1. A device, comprising:

- a first housing; - a modulator and demodulator disposed within the first housing;

- a second-housing interface that is operably coupled to the first housing and that includes a human-interface interface;

- a controller disposed within the first housing that is operably coupled to: - the human-interface interface; and

- at least one of the modulator and demodulator; which controller selects a particular human-interface mode of operation from amongst a plurality of stored human-interface modes of operation to accommodate a particular second housing human interface.

2. The device of claim 1 , wherein the human-interface interface comprises a keypad interface.

3. The device of claim 1 , further comprising authentication means, operably coupled to the controller, for determining whether a user is authorized to use the device.

4. The device of claim 1 , further comprising application programming interface (API) means for configuring the device in accordance with the particular mode of operation selected.

5. The device of claim 1 , further comprising wireless communication means for transceiving information with an external communication system.

6. A radio frequency (RF) communications core, comprising:

- a first housing having at least one RF shielding enclosure contained therein;

- a modulator and demodulator disposed within the at least one RF shielding enclosure;

- a second-housing interface that is operably coupled to the first housing and that includes a human-interface interface and a functional interface;

- a controller disposed within the first housing that is operably coupled to:

- the human-interface interface;

- the functional interface; and

- at least one of the modulator and demodulator; which controller selects a particular human-interface mode of operation from amongst a plurality of stored human- interface modes of operation to accommodate a particular second housing human-interface.

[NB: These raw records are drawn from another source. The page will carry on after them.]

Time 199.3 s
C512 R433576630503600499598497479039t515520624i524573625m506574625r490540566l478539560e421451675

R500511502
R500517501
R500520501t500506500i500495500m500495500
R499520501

7. The RF communications core of claim 16, wherein the external communication system is a communication system selected from the group consisting of: a GSM system, a trunked system, a data network and a cellular system.

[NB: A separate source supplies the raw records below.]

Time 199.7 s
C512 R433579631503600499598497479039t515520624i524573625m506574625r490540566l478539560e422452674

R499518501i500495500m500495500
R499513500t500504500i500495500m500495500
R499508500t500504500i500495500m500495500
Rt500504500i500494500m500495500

8. A method of providing wireless communications using a RF communications core that includes:

- a first housing having at least one radio frequency shielded enclosure contained therein; - a modulator and demodulator disposed within the at least one enclosure;

- a second-housing interface that is operably coupled to the first housing and that includes a functional interface;

- a controller disposed within the first housing that is operably coupled to:

- the functional interface; and

- at least one of the modulator and demodulator;

l l which controller selects a particular mode of operation from amongst a plurality of stored modes of operation to accommodate a particular second housing function-interface; the method comprising the steps of: determining a human-interface mode of operation for the RF communications core; and using the controller to enable the RF communications core, based at least in part on the human-interface mode of operation.

9 . The method of claim 19, further comprising the step of determining whether the first housing and second housing are compatible for operation.